What is the main downside of setting the learning rate far too low when training a neural network?
Select an answer to reveal the explanation.
Short Explanation and Infographic
Picture walking toward a destination in steps so tiny you barely move — that's a learning rate set way too low. You're going in the right direction, technically, but training drags on forever, and because your steps are so small, you're much more likely to get trapped in some shallow dip or flat plateau in the loss landscape and never have enough momentum to climb back out. That's the real downside, answer A. Exploding gradients are actually more of a high-learning-rate or deep-network-instability problem, the opposite scenario. Overfitting instantly isn't caused by a low learning rate — if anything, a tiny learning rate means the model is barely learning at all, let alone overfitting fast. And batch normalization keeps doing its job regardless of what learning rate you pick; it's not tied to that hyperparameter.
Full explanation below image
Full Explanation
An excessively low learning rate causes the optimizer to take very small steps in parameter space during each update. This has two compounding consequences: training takes far longer to reach a good solution because the loss decreases extremely slowly, and the small step size makes it easier for the optimizer to get trapped in local minima, saddle points, or flat plateaus in the loss surface, since it lacks the momentum or step magnitude needed to escape shallow regions and continue toward a better minimum.

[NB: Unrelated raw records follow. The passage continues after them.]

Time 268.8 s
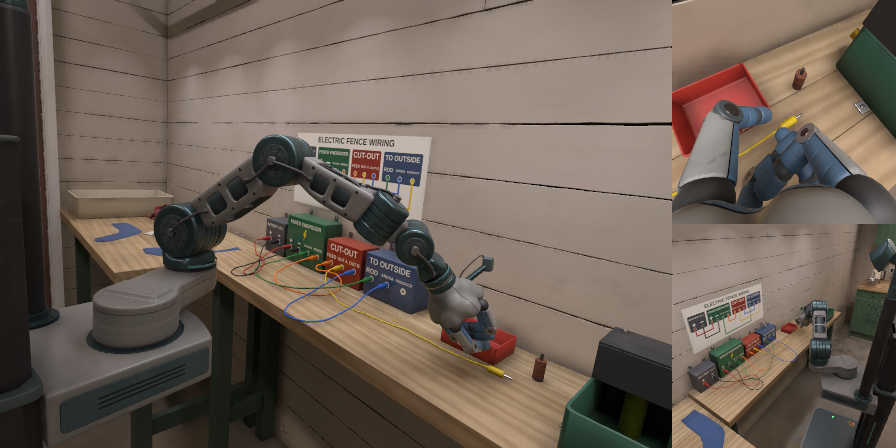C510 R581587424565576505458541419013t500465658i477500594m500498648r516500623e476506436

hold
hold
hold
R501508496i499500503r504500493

The first distractor, exploding gradients, is typically associated with the opposite problem — a learning rate that is too high, or with poorly initialized deep/recurrent networks where repeated multiplication of large gradient values causes numerical instability; a very low learning rate does not cause this. The second distractor is incorrect because overfitting requires the model to actually fit the training data well (and then some), which happens over many effective training steps; a learning rate so low that training crawls will typically underfit rather than instantly overfit, since the model hasn't had the chance to fit much of anything yet. The third distractor is incorrect because batch normalization's internal computation (normalizing layer activations using batch statistics, then scaling and shifting with learned parameters) operates independently of the learning rate value chosen for the overall optimizer; a poor learning rate can slow how well those learned scale/shift parameters converge, but it doesn't break batch norm's mechanism.
In practice, learning rate is one of the most sensitive hyperparameters in deep learning, and picking a value that's too low is a common early-training mistake. Techniques like a learning-rate range test, warmup schedules, and adaptive optimizers (Adam, RMSprop) exist precisely to help find and maintain a learning rate that is neither so high it destabilizes training nor so low it stalls progress.